New Report Calls Out Iowa's Unequal Hog Farming Industry

According to a just-released report from Food & Water Watch, Iowa's increasingly-consolidated hog industry is causing damage to the state's rural communities, as large-scale factory farming operations expand at the expense of small or family-owned enterprises.

The report is the second installment in a series from the environmental advocacy group investigating the detrimental effects of corporate food monopolies on "consumers, rural communities and farmers." For its analysis, Food & Water Watch looked at data from the USDA Census of Agriculture, spanning over the last 35 years, to examine the economic repercussions of Iowa's hog industry across different counties.
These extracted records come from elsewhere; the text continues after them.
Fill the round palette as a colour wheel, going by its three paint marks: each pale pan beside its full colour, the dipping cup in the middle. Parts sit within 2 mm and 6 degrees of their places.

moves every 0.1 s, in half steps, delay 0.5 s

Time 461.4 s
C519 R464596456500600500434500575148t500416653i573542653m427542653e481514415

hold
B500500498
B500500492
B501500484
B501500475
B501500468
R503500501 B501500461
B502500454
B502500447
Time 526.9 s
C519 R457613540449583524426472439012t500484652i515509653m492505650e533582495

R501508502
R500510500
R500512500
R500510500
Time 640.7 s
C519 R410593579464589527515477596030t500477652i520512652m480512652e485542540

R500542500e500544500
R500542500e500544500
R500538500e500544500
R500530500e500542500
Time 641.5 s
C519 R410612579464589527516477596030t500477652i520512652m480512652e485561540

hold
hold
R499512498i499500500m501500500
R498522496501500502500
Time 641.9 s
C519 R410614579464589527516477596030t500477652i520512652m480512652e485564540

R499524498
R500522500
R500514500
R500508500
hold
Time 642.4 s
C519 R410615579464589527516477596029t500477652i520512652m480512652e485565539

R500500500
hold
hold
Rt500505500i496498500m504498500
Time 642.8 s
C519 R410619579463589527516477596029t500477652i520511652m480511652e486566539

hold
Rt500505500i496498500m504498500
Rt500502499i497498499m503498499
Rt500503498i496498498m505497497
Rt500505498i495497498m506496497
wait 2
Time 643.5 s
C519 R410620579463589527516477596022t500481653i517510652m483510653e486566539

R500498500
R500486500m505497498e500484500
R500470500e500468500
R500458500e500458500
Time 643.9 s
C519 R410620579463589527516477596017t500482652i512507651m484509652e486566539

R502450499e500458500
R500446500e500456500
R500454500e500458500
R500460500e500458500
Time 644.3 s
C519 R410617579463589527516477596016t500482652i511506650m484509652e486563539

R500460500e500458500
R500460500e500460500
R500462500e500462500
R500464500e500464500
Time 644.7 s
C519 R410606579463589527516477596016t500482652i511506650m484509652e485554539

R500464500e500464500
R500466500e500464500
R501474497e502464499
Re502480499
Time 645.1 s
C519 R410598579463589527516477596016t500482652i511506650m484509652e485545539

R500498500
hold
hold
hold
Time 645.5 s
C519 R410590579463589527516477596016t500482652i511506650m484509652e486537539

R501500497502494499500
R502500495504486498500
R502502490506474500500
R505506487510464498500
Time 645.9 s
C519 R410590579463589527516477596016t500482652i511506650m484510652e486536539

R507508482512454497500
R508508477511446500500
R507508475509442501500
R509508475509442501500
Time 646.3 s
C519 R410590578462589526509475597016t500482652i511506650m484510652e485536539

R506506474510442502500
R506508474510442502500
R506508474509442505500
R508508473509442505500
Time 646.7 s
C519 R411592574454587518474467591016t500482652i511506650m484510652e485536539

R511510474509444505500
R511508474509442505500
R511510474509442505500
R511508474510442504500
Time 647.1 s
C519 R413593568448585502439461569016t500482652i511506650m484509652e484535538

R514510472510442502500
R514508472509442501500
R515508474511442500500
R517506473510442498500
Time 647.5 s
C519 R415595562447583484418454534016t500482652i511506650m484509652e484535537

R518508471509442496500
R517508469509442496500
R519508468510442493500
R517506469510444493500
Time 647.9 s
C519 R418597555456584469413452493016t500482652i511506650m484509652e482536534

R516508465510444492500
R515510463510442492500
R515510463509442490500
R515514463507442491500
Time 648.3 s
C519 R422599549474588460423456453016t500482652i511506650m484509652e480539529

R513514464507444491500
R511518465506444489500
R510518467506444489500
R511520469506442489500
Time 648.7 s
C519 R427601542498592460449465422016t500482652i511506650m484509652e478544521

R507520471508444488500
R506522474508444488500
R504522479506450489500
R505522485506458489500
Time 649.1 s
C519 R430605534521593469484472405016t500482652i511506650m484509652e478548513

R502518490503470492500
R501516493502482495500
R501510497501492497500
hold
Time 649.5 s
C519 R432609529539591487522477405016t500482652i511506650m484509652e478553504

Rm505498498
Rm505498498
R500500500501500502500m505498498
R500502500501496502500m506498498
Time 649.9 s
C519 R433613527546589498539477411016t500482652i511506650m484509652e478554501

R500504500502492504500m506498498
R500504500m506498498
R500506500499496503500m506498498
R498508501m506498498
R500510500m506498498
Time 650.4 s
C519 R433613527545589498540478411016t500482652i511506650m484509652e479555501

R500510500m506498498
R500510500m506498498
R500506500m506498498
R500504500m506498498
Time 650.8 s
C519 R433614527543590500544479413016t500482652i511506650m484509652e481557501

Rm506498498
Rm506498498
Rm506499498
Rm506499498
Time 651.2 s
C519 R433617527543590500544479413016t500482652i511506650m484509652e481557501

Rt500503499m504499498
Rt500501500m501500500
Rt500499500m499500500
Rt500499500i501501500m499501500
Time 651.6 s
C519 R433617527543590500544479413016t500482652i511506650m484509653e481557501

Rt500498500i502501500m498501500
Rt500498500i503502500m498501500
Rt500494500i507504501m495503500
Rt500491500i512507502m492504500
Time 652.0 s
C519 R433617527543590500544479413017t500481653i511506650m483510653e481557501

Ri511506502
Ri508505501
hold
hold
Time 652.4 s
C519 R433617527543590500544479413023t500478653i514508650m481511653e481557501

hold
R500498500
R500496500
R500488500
According to the study, Iowa is producing more hogs today than ever before — despite having fewer farms. The reason? Hog farming has consolidated, meaning that factory hog farms have expanded while pushing out smaller operations: Specifically, the study notes that the state lost almost 90% of its hog farms between 1982 and 2017.

How can this alarming pattern be stopped?

One of the most notable findings in the report is the economic toll that these large-scale, corporate enterprises have had on their communities. As the report explained, the expansion of factory farming in the hog industry has not improved the economic well-being of Iowa's rural counties. Rather, since 1982, counties where factory farming expanded actually saw a decrease in both the median household income and the total number of jobs. Additionally, population levels in these specific counties declined at double the rate of all the state's rural counties.

"Our centralized, corporate-controlled food system was built to funnel local resources into Wall Street hands, at the expense of local economies, independent family farms, consumer prices and our environment," said Food & Water Watch Research Director Amanda Starbuck, per Food & Water Watch. "Nowhere is this more obvious than with Iowa's hog bosses."

According to Starbuck, immediate intervention is required to halt the detrimental economic effects of Iowa's consolidated hog industry. She said, "To fix this, Iowa legislators must enact a moratorium on new and expanding factory farms. And President Biden must ban new and expanding factory farms through passage of the Farm System Reform Act, restore supply management in the 2023 Farm Bill and improve antitrust oversight and enforcement."